Christine – described as a “modern-day heroine for working people” – made legal history in 2002 after three judges ruled that carers are entitled to make a compensation claim if they hurt themselves lifting patients.

Experts said she was lifting the equivalent of at least five tons every day.

The Department of Social Security – now the Department of Work and Pensions (DWP) – refused her claim that she was entitled to a weekly industrial injuries payment.

She then took her case to the Court of Session in Edinburgh, where the judges found in her favour.

But the DWP again refused to pay up, claiming her injuries weren’t serious enough.

Christine, 78, of Rutherglen, near Glasgow, said: “I was forced to leave the job I loved because of my back injury, caused by constant lifting of patients.

“I was then told that it did not count as an industrial injury.

“Three of the highest judges in Scotland ruled that it was an industrial injury and that the DWP should pay up. They were wise words from wise men but they fell on deaf ears.”

Christine claims she is due about £96,000, plus interest, dating back to 1985. But she fears she will die before she sees the money that the court says is due to her.

Because of the constant pain from her back injury caused by trapped nerves, her health has deteriorated in recent years.

Christine says she was offered £10,000 by the DWP to drop her 2002 court action but she refused.

She spent years moving elderly and infirm residents without specialist equipment or training, leaving her with chronic back problems and having to have two hip replacements.

Prior to her 1985 injury, she had been working at a home in Castlemilk, Glasgow, for several years.

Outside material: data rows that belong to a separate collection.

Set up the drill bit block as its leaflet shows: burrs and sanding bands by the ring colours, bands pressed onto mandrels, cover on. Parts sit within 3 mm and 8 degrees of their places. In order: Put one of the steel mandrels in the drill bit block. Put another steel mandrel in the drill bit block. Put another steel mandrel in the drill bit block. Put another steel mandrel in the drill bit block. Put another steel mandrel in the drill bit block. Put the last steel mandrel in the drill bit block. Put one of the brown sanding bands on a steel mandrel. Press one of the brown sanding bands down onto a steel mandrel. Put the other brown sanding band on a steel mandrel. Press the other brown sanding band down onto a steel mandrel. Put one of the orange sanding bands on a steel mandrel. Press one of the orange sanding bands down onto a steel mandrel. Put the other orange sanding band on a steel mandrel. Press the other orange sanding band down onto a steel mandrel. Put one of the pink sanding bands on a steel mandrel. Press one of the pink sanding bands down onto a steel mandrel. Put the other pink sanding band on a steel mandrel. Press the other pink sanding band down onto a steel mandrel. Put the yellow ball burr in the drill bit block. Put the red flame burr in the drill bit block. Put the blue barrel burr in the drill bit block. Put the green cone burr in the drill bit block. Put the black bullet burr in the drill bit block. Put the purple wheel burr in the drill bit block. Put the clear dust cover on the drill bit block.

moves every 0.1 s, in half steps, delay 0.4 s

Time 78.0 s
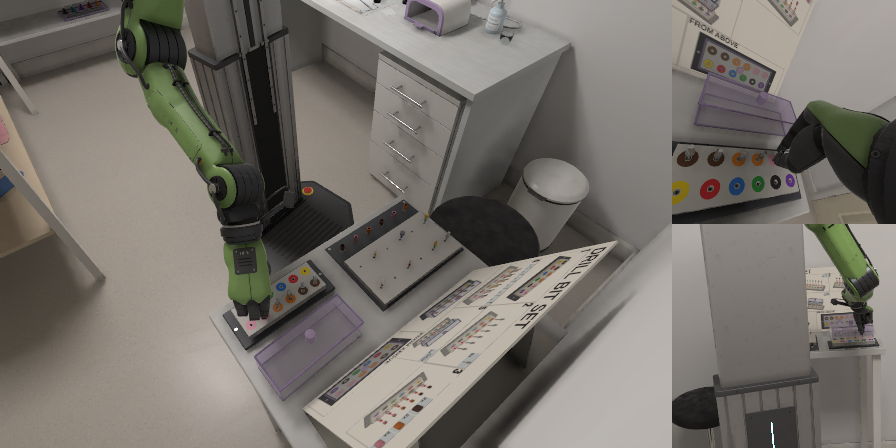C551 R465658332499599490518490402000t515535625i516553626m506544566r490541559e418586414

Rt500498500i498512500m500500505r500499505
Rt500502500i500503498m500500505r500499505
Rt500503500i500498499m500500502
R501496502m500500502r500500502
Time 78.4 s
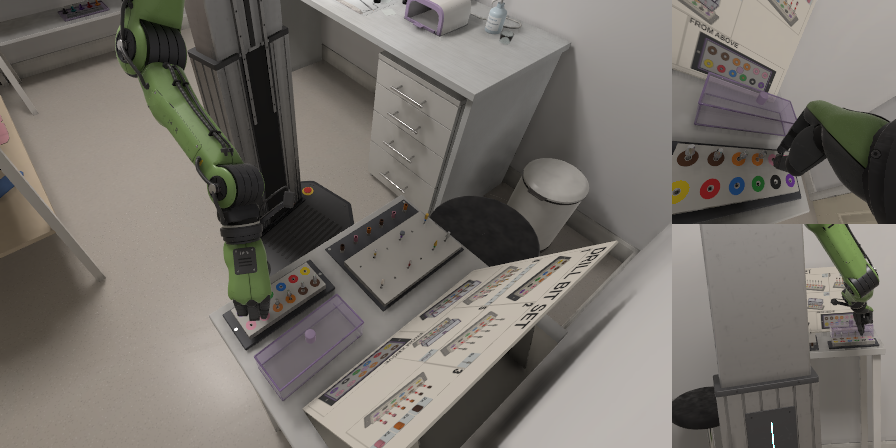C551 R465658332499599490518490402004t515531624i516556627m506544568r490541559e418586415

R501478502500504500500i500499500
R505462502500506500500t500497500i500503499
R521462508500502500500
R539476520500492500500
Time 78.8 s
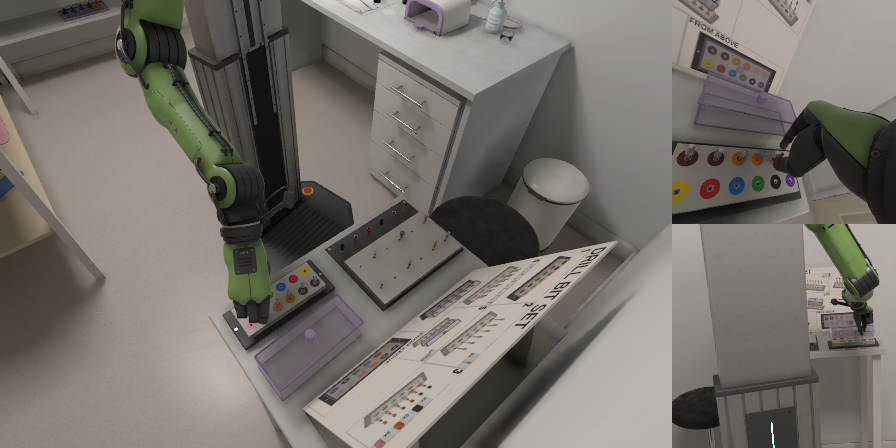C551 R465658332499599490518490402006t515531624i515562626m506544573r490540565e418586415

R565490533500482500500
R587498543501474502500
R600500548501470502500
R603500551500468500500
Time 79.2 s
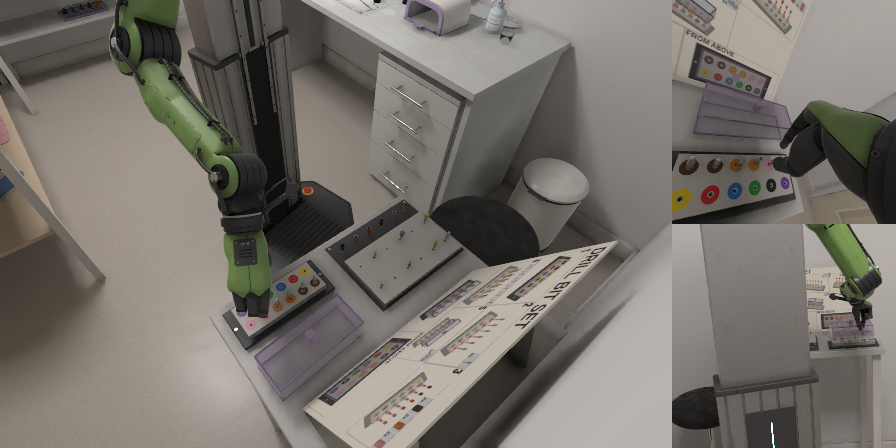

Christine, who has two grandchildren and two great-grandchildren, said: “I worry that I could pass away before I can get the money I am due.

“I remember sitting in my bed with my husband and saying I can’t go on much longer with this. I am not sorry that I didn’t take the £10,000. I am proud I carried on and changed the law.”

Christine has even written to the Queen in a bid to get the DWP to pay up.

She added: “The benefits should have been backdated to 1985 and I have never received a penny. The DWP officials used new rules to assess my injuries and said they were not serious enough.

“If they had used the rules when I first applied, I would have been due an average of £50 a week over the past
37 years.”

Christine is trying to persuade the Parliamentary Health Services Ombudsman to take on her case.

Christine’s lawyer Austin Lafferty said it was a gross injustice that her claim was not being paid by the DWP.

He added: “Christine is a modern-day heroine for working people. She took the government to court and changed the law so tens of thousands of manual workers, carers and nurses can now claim industrial disablement benefit when they had been disqualified before.

“No matter how many doors are shut in her face, Christine will keep the fight alive. She deserves the benefit she is entitled to.”

The Department of Work and Pensions was asked to comment on the case but did not respond.